I also work for the federal government. So I know that the work that your colleagues are not around anymore to do will ultimately have to get outsourced to Boeing, BO, Raytheon, etc and with all of the acquisition overhead and profits the contractors are building in, it ends up costing the taxpayers more to do the same work. More even than the differential of the salaries that your former colleagues are enjoying.
As to your summary, I would say that they are not lying at all. Everyone who is alive and doesn't have enough money to pay them off are leeching from the system.
It depends on what you do. As an example, legal contractors with law degrees/licenses make significantly less than their equivalents on the GS scale. They'd make more at a firm, but law firms don't really contract for the feds.
Federal employees will receive pay raises averaging 5.2 percent — more in some high-salary areas — under an order President Biden signed Thursday that delivers the biggest increase to U.S. government workers since the Carter administration.

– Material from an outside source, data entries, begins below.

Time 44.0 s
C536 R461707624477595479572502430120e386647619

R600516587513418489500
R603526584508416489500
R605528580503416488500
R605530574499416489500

It’s 0.6 percentage points higher than last year’s increase, which itself was the highest in two decades, and will take effect in the first full pay period of 2024, starting Jan. 14 for most federal employees.

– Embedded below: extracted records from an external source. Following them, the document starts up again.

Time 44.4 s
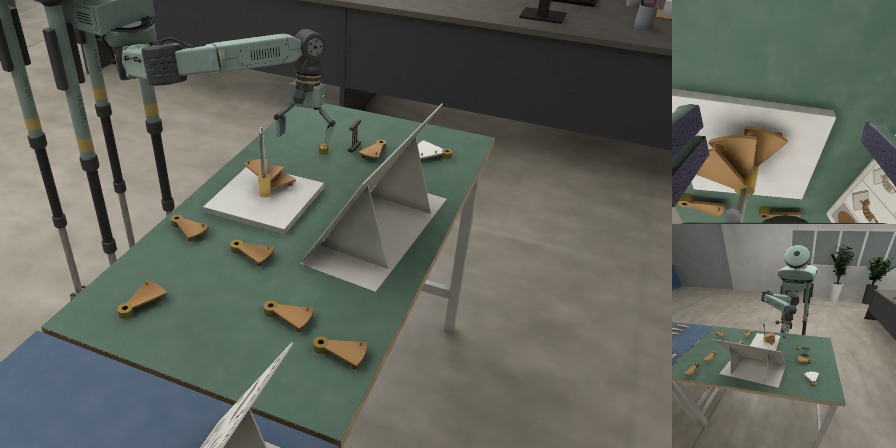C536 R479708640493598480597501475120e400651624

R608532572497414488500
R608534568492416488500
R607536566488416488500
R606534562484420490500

Most lawmakers have already left Washington for the holidays, signaling the end of the legislative year and allowing Biden to finalize the pay hike with Thursday’s executive order.

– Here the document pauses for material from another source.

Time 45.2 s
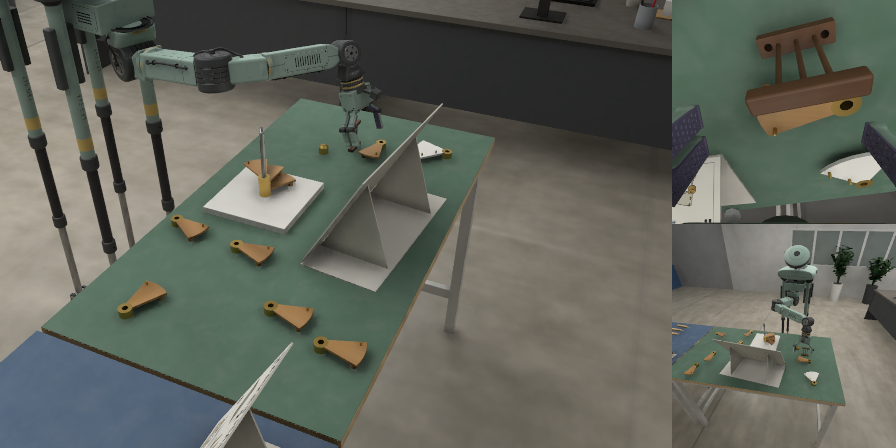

The raise is split into two parts — 4.7 percent paid across the board, with the remainder varying according to the local salaries of comparable private-sector jobs.
Federal officials last year approved pay bumps for four new high-expense areas: Fresno-Madera-Hanford in California; Reno-Fernley in Nevada; Rochester-Batavia-Seneca Falls in New York; and Spokane-Spokane Valley-Coeur d’Alene in Washington and Idaho.
Biden has also taken several steps to stamp out — and more recently, prevent — a policy ordered by former president Donald Trump that could have enabled him to fire tens of thousands of federal workers and replace them with loyalists.
The original article contains 723 words, the summary contains 199 words. Saved 72%. I'm a bot and I'm open source!
Joe Biden finalized a 5.2% federal pay raise for many civilian employees for 2024. The highest in over two decades, with the second highest being last year's.
Wasn’t paywalled for me, but I didn’t care to read 10 paragraphs of the same thing so I just skimmed.
Found nothing historical in the article, closest was
The salary hike for the federal civilian workforce of close to 2.2 million people is the heftiest since a 9.1 percent average raise in 1980. It’s 0.6 percentage points higher than last year’s increase, which itself was the highest in two decades, and will take effect in the first full pay period of 2024, starting Jan. 14 for most federal employees.
So I guess it’s historically the second highest amount?
Year over year there's a 17%~ inflation since 2020. Has there been a 17%~ increase in salaries since 2020 as well? No? Then it's not good enough. Better than nothing, but that's still not good enough.
Yeah that’s precisely what I said. Great reading comprehension there. It’s not a raise if it doesn’t keep up with inflation. Workers deserve fair compensation, not crumbs.
If you’re on fire and someone pisses all over you, are you somehow supposed to be grateful? The rich are pissing all over us and expect crumbs to suffice.
Why are you not outraged that it’s such a pittance?